A nossa identidade vale mais do que uma rubrica do Orçamento de Estado. Porventura valerá mais do que um por cento. Identificamo-nos com as séries que vemos em casa, os filmes premiados, as exposições que visitamos e a peça de teatro que acabou de estrear. A cultura define quem nós somos, projecta os nossos medos e as inseguranças, mas também nos desafia a partilhar memórias e a esboçar ideias de um futuro, mais ou menos próximo. 

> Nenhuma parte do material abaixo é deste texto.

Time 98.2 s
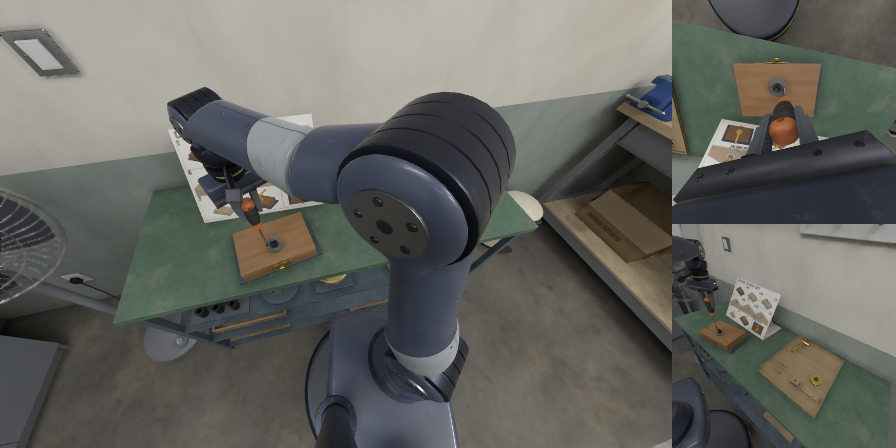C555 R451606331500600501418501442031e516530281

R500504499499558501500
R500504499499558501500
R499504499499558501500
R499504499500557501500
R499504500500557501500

Qualquer definição de cultura é redutora, e sentimo-lo quando estamos confinados em casa, privados de espaço público. Porque sem cultura, os dias, mais do que cinzentos, seriam vazios, sem sentido. Cultura também pode ser o culto do futebol, na parafernália de camisolas e cachecóis; é também a nossa relação com a ciência. Porque, segundo Leonardo da Vinci, atrás de um pensamento está uma emoção. Uma emoção que é interior, mas que também é partilhada. 

Nesse sentido, cultura é muito mais do que o sector cultural e criativo. A cultura está nos novos projectos, nas ruas, na criatividade e na disrupção, mas também na preservação da memória, nas grandes salas de outrora, da ópera ao cineteatro, ao museu e ao monumento. E vai muito além das políticas sectoriais, porque está presente em várias dimensões dos nossos dias. A cultura pode até fazer a diferença, para fazer um dia valer a pena. 

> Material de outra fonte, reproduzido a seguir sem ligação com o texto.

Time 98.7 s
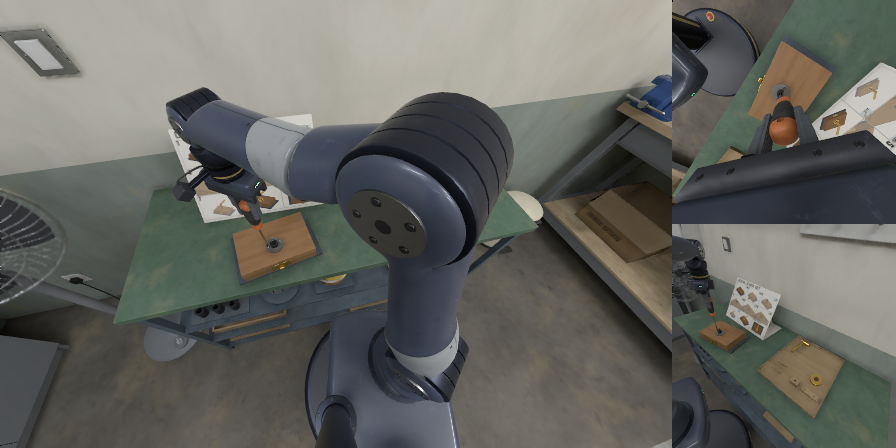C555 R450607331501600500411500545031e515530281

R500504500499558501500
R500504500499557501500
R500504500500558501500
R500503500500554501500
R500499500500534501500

É por isso que temo uma desconsideração da cultura, quando 2020 traz tantos problemas para resolver. É que ter salas vazias, sem cuidar da sobrevivência da produção cultural, é um problema incalculável. Um afastamento da cultura significa indiferença perante o mundo, e faz crescer a desmemória e a despertença. Nesse vazio existencial, cresce o medo, dos problemas reais e imaginários, que o mundo possa ser tão aberto, ou que haja espaço para a diferença. Alastra a intolerância, enquanto cresce a apatia. E ganham poder as soluções simplistas e redutoras, do “não ter medo da pandemia" que afecta “maricas”.

Perante ameaças de ficarmos presos em arquipélagos, só pode haver haver mais confiança na troca cultural. Em manter vivo um sector, e também quem dele vive, e a integrá-lo cada vez mais em redes. Porque é também a dar voz ao que de melhor se faz lá fora, que o que se cria cá dentro ganha expressão. Porque a pandemia mostrou, uma vez mais, como estamos todos ligados, e como a resposta aos grandes problemas só pode ser conjunta, mas apoiada na nossa diversidade.

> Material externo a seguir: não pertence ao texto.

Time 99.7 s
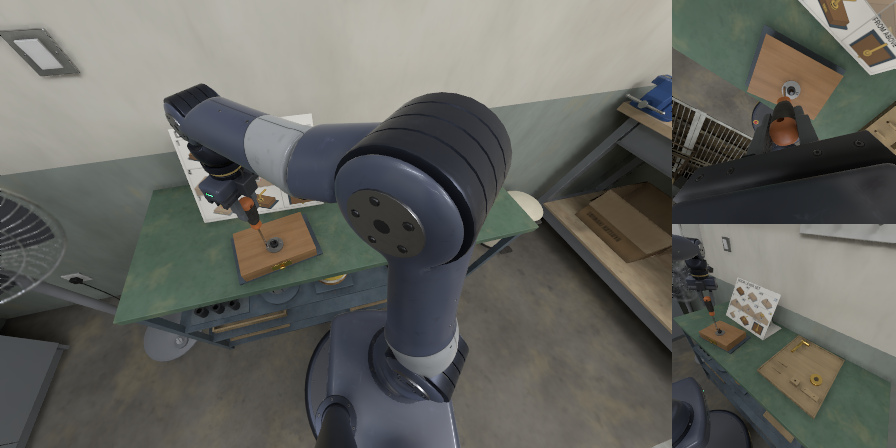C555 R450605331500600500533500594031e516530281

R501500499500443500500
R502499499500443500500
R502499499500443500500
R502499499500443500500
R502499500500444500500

Essa atitude mantém-se, entre artes e ciências, porque num ano em que é tão difícil fazer planos, a necessidade de adaptação foi transversal em todas as áreas. Enquanto os laboratórios mudaram linhas de investigação científica em todo o mundo, as instituições culturais fizeram um trabalho de bastidores de reprogramação, nem sempre visível pelo público. Porque, entre salas com metade da lotação e salas de exposição que fecham mais cedo, poderão até surgir novos formatos neste novo normal. 

Entretanto, criadores de várias áreas transmitem online o que fazem, a partir de casa, melhorando o confinamento de quem os vê. Mas, mais do que pedir salas cheias, é preciso manter o que poderá fazer ainda mais falta no futuro, quando tudo isto passar.